A friend was asking me some questions today about intersections of disability, gender, and the internet. What happens when creators of the web, or of applications, bring their identities to bear? Are there interesting examples?
I get asked questions like this fairly often: Show me a disabled woman of color who is like, inventing some entirely alternate reality! Or, something along the lines of, give me the name of someone who is “just like so-and-so famous white guy, but a (disabled) woman of color”. No one I can think of ever quite fits the requirements, in part because the questions are framed from a point of view of what we have now and the point of diversity is looking for something different outside of that frame! The differences may not be what you expect or want them to be. It is hard to answer the questions but I always try to offer some thoughts – usually just a few names or pointers to interesting web sites.
One aspect I could point to as a general principle, though, would be to look for people who are consciously creating experiences or works that are multi-layered and can be experienced in different ways. For example looking at the Disability Visibility Project, you can say, well, what is this? It offers many different experiences: blog text or Facebook posts, with image and video descriptions; podcasts with transcripts; oral histories, interviews, and personal connections; Twitter chats that connect people over an hour on a very low barrier to entry public discussion using particular hashtags. Or, thinking of Kinetic Light’s Descent: it’s a dance performance where there’s meticulous attention to the performance venue accessibility, audio descriptions, music, poems, narration, and 3-D printed representation of the stage for tactile participation. Doing those things is quite radical and yet it doesn’t mean inventing a new kind of internet or a whole new technology. It is bringing the tools to bear that we can and bringing all of our awareness into the game.
In theory, those tools could be built into our expectations of what an app, a web site, a video, or an image, are and how they are experienceable (or consumable, if you want to think of it as consumption, which I’m not sure that I do). They may be there, but they are not integrated as they might be (for example, have a look at the WordPress Gutenberg debacle!) And, in fact I think Kinetic Light has an app in development that is intended for use by other performers or performances, that would allow for the different “channels” of experience to be presented more easily (such as translations, transcriptions, descriptions, music, or other dimensions of experience).

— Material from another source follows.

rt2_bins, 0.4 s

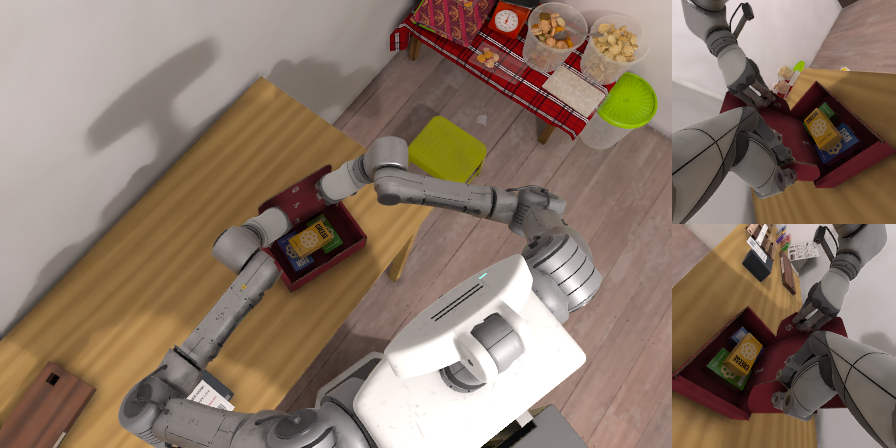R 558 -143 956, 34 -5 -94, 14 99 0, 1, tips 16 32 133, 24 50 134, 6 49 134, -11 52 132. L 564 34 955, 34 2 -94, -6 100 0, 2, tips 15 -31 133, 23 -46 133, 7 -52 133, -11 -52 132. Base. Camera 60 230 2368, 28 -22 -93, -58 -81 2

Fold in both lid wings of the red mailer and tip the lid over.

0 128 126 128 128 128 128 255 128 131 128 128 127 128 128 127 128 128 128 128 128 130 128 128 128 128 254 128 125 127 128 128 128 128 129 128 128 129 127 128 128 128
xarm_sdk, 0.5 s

I want to say more about that but first a little digression as the thought I was leading to is more about geography and embodiment. I think of all the efforts people are making to improve maps. What is shown on maps, in what level of granularity, how do we represent it. This depends deeply on our physical embodiment and how we traverse the landscape. A map is not just a door or a path – it can show something of the ways we might want to be in it (or not). I care not just about stairs and ramps and elevators, but about texture, cobblestones, bricks, gravel, dirt, grass, marble — for navigability but also for enjoyment or to prepare myself for extra pain. The SoundPrint project maps for noisy or quiet environments. We care about hot and cold, sunlight exposure, whether there is a view, a feeling of claustrophobia or limitlessness, whether children can run free or can be easily entertained and accommodated, and certainly about how easy and fast it will be to go to the bathroom. I think of projects like wikimapia which were going to gather photos and impressions from many people for particular points in space, and of my dream project of creating beautiful and useful MUD-like text description overlays on precise points in every direction, which could deepen over time as places change, to retain the ghosts of the past.